The Quartet's touring schedules took them back to Romania, where the genesis for their next LP took shape in Balanescu's mind. 'Luminitza', meaning 'little light' in Romanian would become partially an expression of feelings for his old country and more significantly, "a little bit of hope in the darkness that, even after the downfall of Ceaucescu's totalitarian regime in 1989, still shrouds Romania," he would explain. "It started from a strong but vague desire to express something about what is happening in Eastern Europe. The older I get, the more I realise how much I owe, musically, to that part of the world. When we went to Romania to play, it was clear that daily life is very, very difficult, perhaps more difficult than before the so-called revolution. There are tremendous shortages; food, electricity, sometimes water. Inflation is incredible. Romania's case is further complicated because Ceaucescu was shot. Because he was not put on trial, people still don't know what really happened. In Romania there has been no cleansing process, no catharsis."

'Luminitza', released in January 1994, was entirely self-penned, and combined the powerful emotional charge of traditional Romanian music with the advanced playing techniques the Quartet developed for their Kraftwerk pieces. It also contained hints of a history of oppression that still colours Romanian art. "There is a folk poem which makes an analogy between death and liberation," Balanescu elucidated. "The philosophy is: be like a willow. When the wind blows, bend with the wind. It's a fatalistic philosophy. In Romania, everyone dresses in black when there's a birth and in white when in mourning. Life is suffering and death is liberation from suffering. Oppression is the grain of daily life. It is very deeply ingrained." The results, once more, struck a deep chord with the Quartet's listeners. "The second Balanescu Quartet album is a minor masterpiece," stated the NME. "'Luminitza' is like learning a rich new musical language." "A piece of overwhelming emotional power, subtly and beautifully constructed," added The Wire.

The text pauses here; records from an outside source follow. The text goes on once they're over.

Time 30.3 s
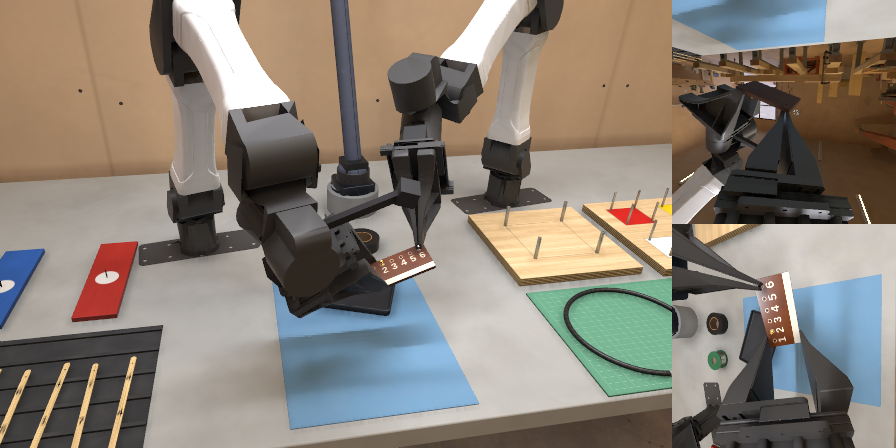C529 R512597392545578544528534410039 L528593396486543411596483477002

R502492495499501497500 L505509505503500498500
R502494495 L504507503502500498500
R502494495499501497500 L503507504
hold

The Balanescu Quartet appeared on two contrasting albums in 1995; 'Bryars: The Last Days: String Quartets Nos. 1&2' was their rendering of Gavin Bryars' compositions, while 'Spread Your Wings' saw them teaming up with contemporary psychedelic space rockers Spiritualized Electric Mainline. Jason Pierce, SEM's mainman, had heard the Quartet on 'Possessed', and asked them to contribute to his album. "It was very much common ground," Pierce said at the time. "Kraftwerk were never cold, it's soul music but constructed with machines." The Quartet also performed in a televised Channel 4 contemporary opera 'Camera' and accompanied Campagnie Philip Saire at the UK premiere of 'La Nebuleuse de Crabe', then consolidated their versatile appeal by backing ABC singer Martin Fry at the 1995 Dream Ball at London's Le Palais.

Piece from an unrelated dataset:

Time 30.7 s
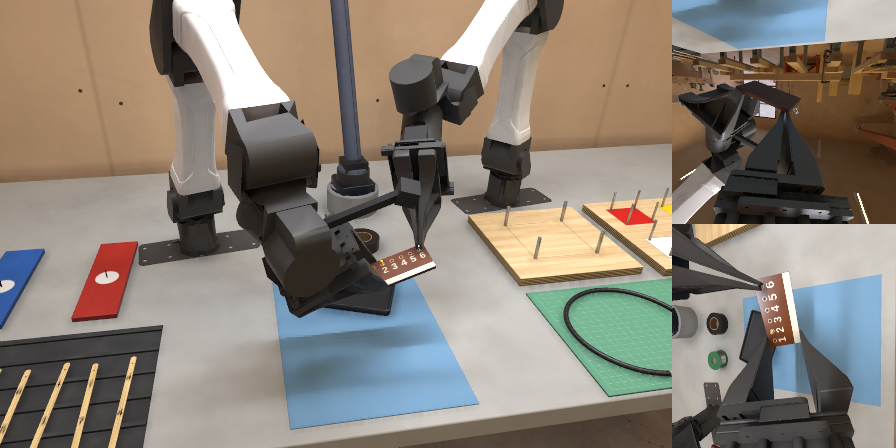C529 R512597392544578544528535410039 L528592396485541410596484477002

Alexander Balanescu had also been working on the score for Philip Haas' film Angels And Insects, based on the AS Byatt novella of the same name. Upgrading to a 15 piece orchestra and produced by Claire Connors he composed and performed the entire soundtrack. The Quartet also appeared in two scenes of the film, dressed in full Victorian costume. "Balanescu shows himself a composer who manipulates his cues so deftly that the joins become imperceptible," wrote Ikon, "while the Quartet's music is lyrical, fluid and subtle." The album 'Angels And Insects' was released in February 1996. For the present, Balanescu's aim is to be equally at home in the conservatory, at a pop concert or on MTV.